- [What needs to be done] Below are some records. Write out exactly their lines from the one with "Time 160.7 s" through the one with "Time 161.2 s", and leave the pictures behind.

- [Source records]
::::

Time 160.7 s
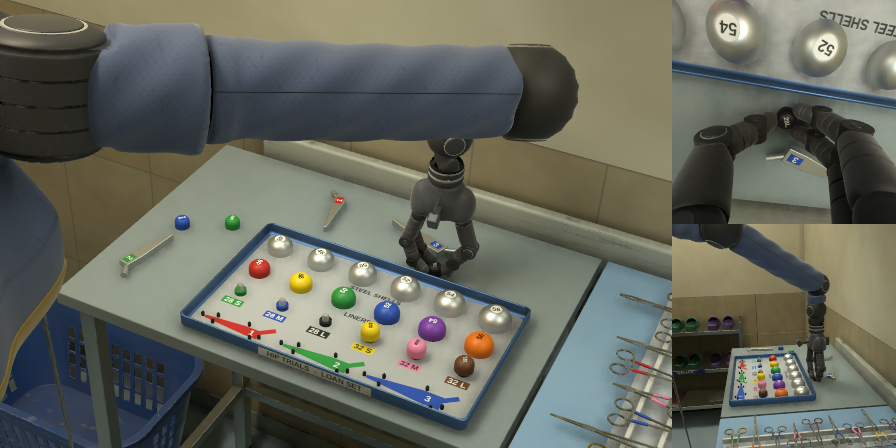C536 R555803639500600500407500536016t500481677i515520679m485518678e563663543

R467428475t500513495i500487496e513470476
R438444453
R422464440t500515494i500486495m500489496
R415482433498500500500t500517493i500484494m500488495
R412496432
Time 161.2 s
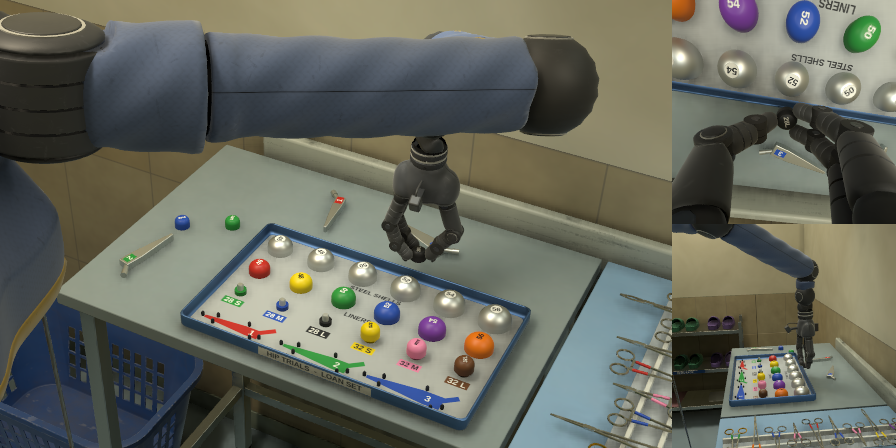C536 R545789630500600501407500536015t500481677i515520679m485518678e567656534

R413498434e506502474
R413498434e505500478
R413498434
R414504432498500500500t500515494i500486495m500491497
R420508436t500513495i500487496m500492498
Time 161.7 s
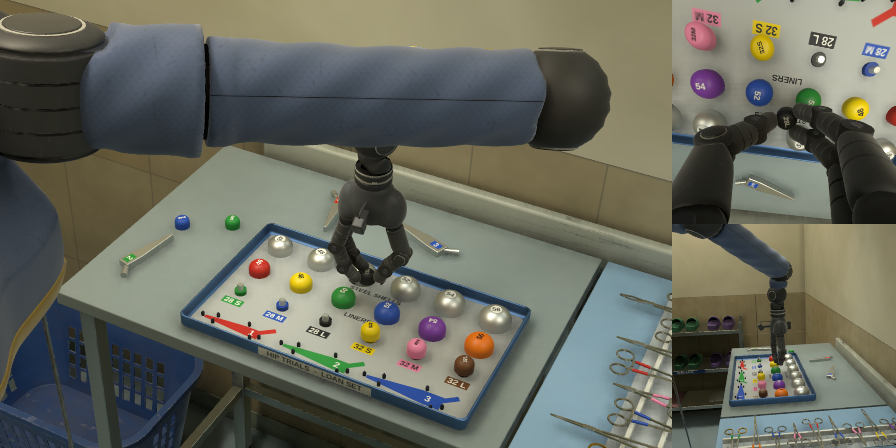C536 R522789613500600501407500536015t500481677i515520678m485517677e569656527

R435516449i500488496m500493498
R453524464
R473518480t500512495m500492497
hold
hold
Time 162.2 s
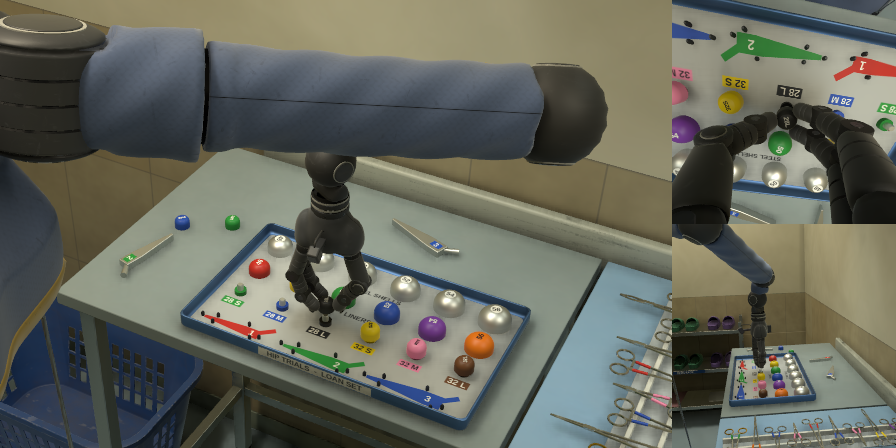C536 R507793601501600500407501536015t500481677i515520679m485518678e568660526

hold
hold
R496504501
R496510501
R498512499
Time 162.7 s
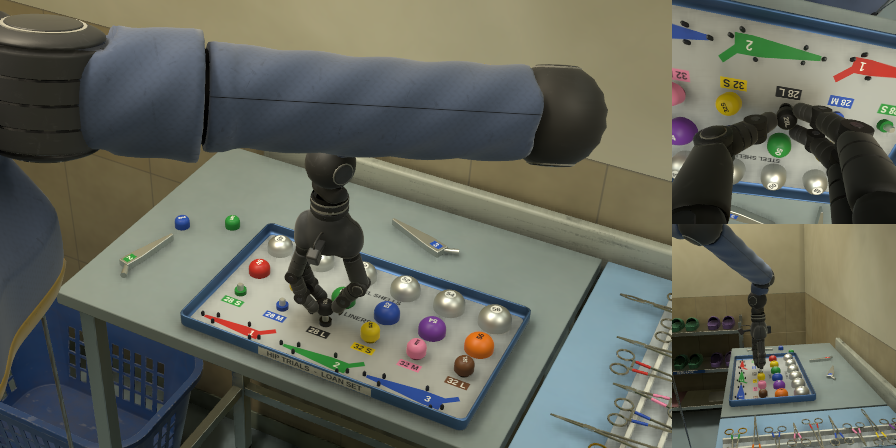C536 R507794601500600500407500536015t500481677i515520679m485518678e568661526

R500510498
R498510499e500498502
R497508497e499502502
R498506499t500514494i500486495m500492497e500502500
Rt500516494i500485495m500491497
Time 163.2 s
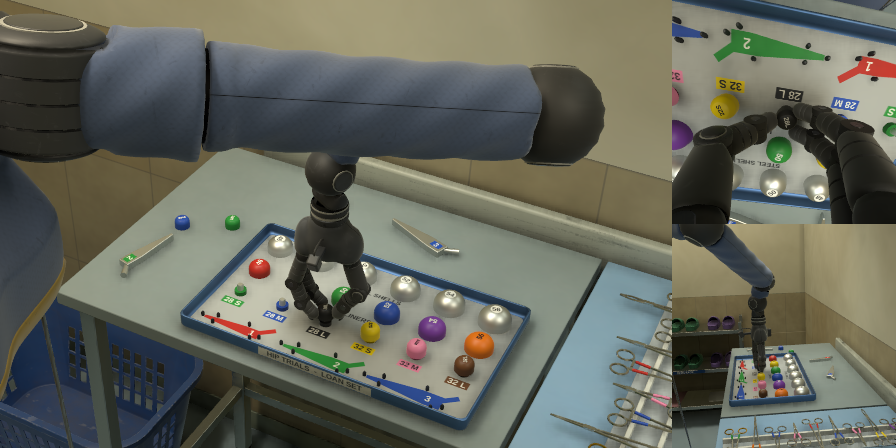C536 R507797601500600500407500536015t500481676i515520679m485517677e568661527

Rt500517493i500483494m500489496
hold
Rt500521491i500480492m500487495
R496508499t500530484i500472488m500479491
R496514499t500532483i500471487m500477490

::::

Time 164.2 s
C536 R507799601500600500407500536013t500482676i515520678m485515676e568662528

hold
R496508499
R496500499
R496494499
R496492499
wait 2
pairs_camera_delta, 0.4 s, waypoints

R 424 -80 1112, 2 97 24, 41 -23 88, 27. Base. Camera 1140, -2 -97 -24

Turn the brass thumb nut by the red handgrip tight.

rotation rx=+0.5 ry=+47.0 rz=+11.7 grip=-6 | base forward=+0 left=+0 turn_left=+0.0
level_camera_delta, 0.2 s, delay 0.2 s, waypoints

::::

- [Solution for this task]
Time 160.7 s
C536 R555803639500600500407500536016t500481677i515520679m485518678e563663543

R467428475t500513495i500487496e513470476
R438444453
R422464440t500515494i500486495m500489496
R415482433498500500500t500517493i500484494m500488495
R412496432
Time 161.2 s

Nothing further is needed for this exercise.